‘They want to beat us badly’: bosses address the weekly burden of being ‘targeted’ – Kansas City Chiefs Blog

October 14, 2021


KANSAS CITY, Missouri – As a two-time defending AFC champion with dynamic talent Patrick Mahomes As a quarterback, it is natural for the Kansas City Chiefs to take the best shot from each opponent.

Defensive back Tyrann Mathieu suggested the Chiefs are wearing thin under that load.

“We just have to find a way to dig deeper,” Mathieu said Sunday night after a 38-20 loss to the Buffalo Bills. “All the teams we play want to beat us. They want to beat us badly … We’re going to Washington [this] week and they will want to beat us.

“Boys stay up late [in preparation to play against the Chiefs], the coaches stay up late. These guys come into our stadium and all they want to do is win. I say that to say that there is a certain urgency that you must have when playing for the Kansas City Chiefs. Everyone in this league wants what we have – the Mahomes and the Hills and all the success we’ve had, the teams are chasing that, that glory. “

The Chiefs, who started each of the previous four seasons winning at least four games, are 2-3 and find themselves in an unusual place: last place in the AFC West. They’ve played a tough schedule – it looks like four of their five opponents are going to make the playoffs – but, unusually, they haven’t handled it well.

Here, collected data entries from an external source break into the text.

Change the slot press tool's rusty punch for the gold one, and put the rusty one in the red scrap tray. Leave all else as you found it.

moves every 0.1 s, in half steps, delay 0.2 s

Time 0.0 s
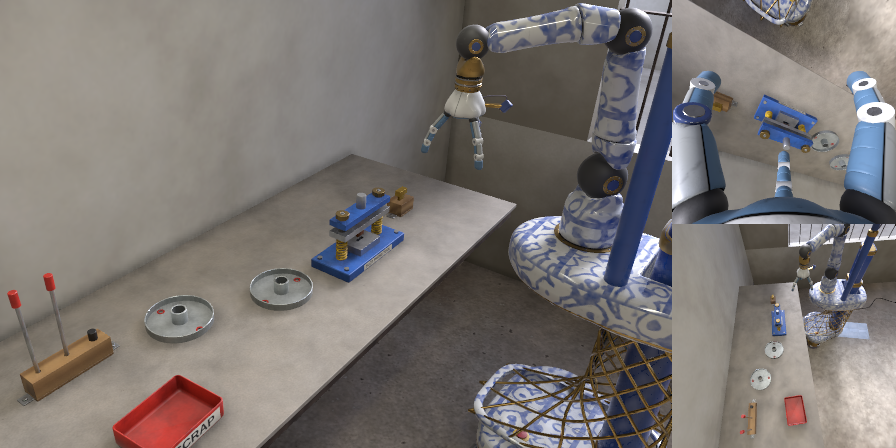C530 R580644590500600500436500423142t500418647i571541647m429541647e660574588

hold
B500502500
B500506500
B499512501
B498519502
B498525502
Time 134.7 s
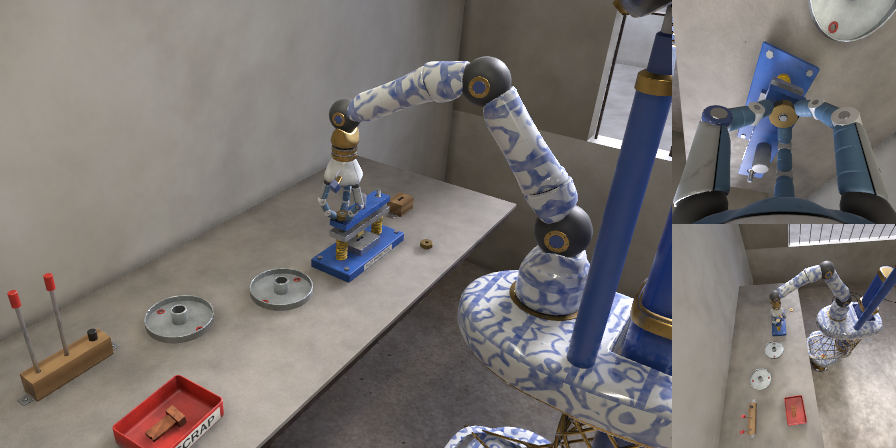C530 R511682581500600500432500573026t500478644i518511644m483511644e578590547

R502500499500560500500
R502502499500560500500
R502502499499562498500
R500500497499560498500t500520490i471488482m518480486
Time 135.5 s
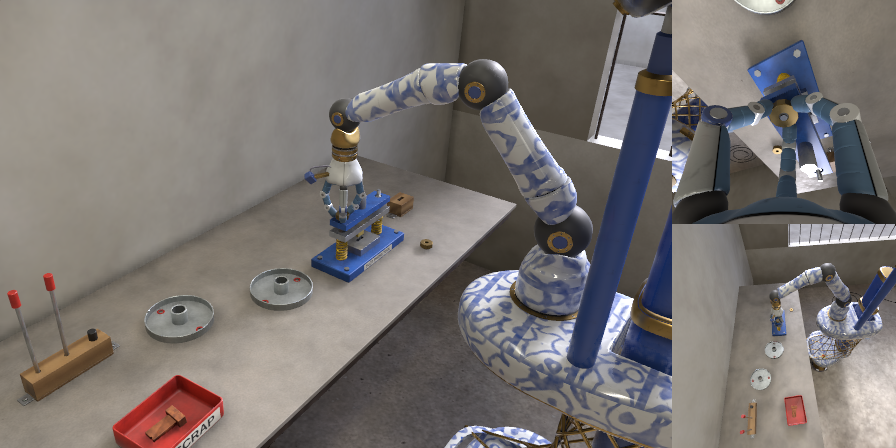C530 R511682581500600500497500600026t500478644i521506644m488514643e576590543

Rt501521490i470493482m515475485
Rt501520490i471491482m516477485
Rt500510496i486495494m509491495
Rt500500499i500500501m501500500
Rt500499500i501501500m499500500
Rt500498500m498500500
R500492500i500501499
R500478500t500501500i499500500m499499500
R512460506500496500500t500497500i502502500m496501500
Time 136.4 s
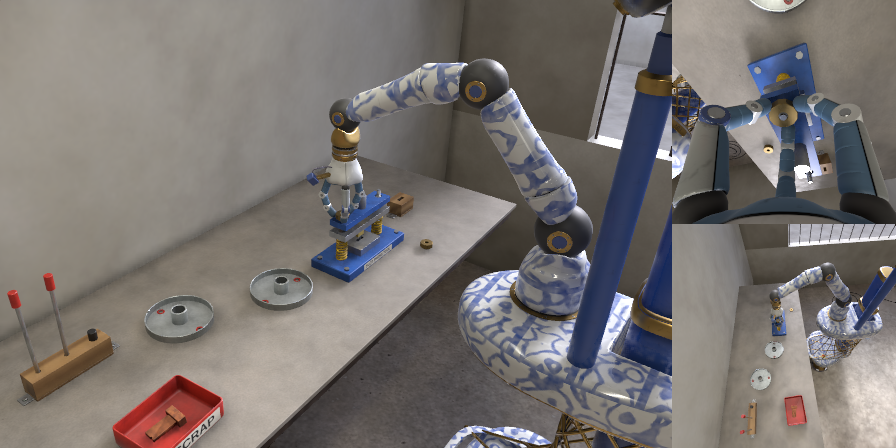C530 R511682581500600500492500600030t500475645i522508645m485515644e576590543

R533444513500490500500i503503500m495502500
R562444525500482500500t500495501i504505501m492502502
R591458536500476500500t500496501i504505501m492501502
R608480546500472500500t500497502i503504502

Much of the problem lies with a defense that is last in the league, allowing nearly 33 points per game. That can be attributed to many factors, but there seems to be little doubt that one of them is that opponents, as Mathieu said, are spending extra time preparing for them.

Washington coach Ron Rivera will be the last to try to beat the Chiefs on Sunday (1 pm ET, CBS). He is familiar with being a particular focus of an opponent’s preparation, having once played for a Super Bowl championship team with the Chicago Bears in 1985 and then coached the Carolina Panthers to a 15-1 regular season and a placed in the Super Bowl in 2015.

“It’s very difficult,” Rivera said. “[Chiefs coach Andy Reid] won his [Super Bowl] and the next season everyone shot him and now everyone shoots him at another time.

“Having lost [the Super Bowl last season] And just the trauma of trying to start over, that’s hard Really is. It takes a lot from you. [Reid] He’s been through it two years in a row, I can only imagine the stress it puts on an individual. It is a lot of work. You are always in people’s sights. Nothing is easy at that time. … You are in a situation where you are the yardstick for a while. “

Rivera said the players felt a burden similar to that of the coach.

“When I was a Bears player, I always felt that way from that moment, from 1985 onwards, that we were going to get the best shot ever,” he said.

Nobody feels sorry for the Chiefs. Carrying the target is a problem any team would like to have, and Reid suggested that doing so is a privilege and not a burden.

“I wouldn’t want to be in a different position than that, like the guys who have been here before are,” Reid said. “And now you have an influx of new guys, so they weren’t here for the last year or two.

“We all, we just all need to improve our game and have the same urgency to get things done.”

Mahomes said: “I wouldn’t want it any other way. I want to be as prepared as possible to play in the playoffs and try to get to the Super Bowl. If that means we’re going to get the best shot out of each team, then I’m up for the challenge. “.

The problem for the Chiefs is that they haven’t been ready this season. Opponents have consistently tried a defensive strategy – two safes and no blitzing – that has at times frustrated Mahomes and the Chiefs’ offense and forced them to fumble.

In defense, little has worked. They’re allowing a staggering 7.1 yards per play, the latest in the NFL and well above the league average of 5.7. The NFL record for a full season is 6.6.

That may explain why the Chiefs, on defense at least, are feeling the strain.

“We have to find a way to stop the bleeding,” Mathieu said.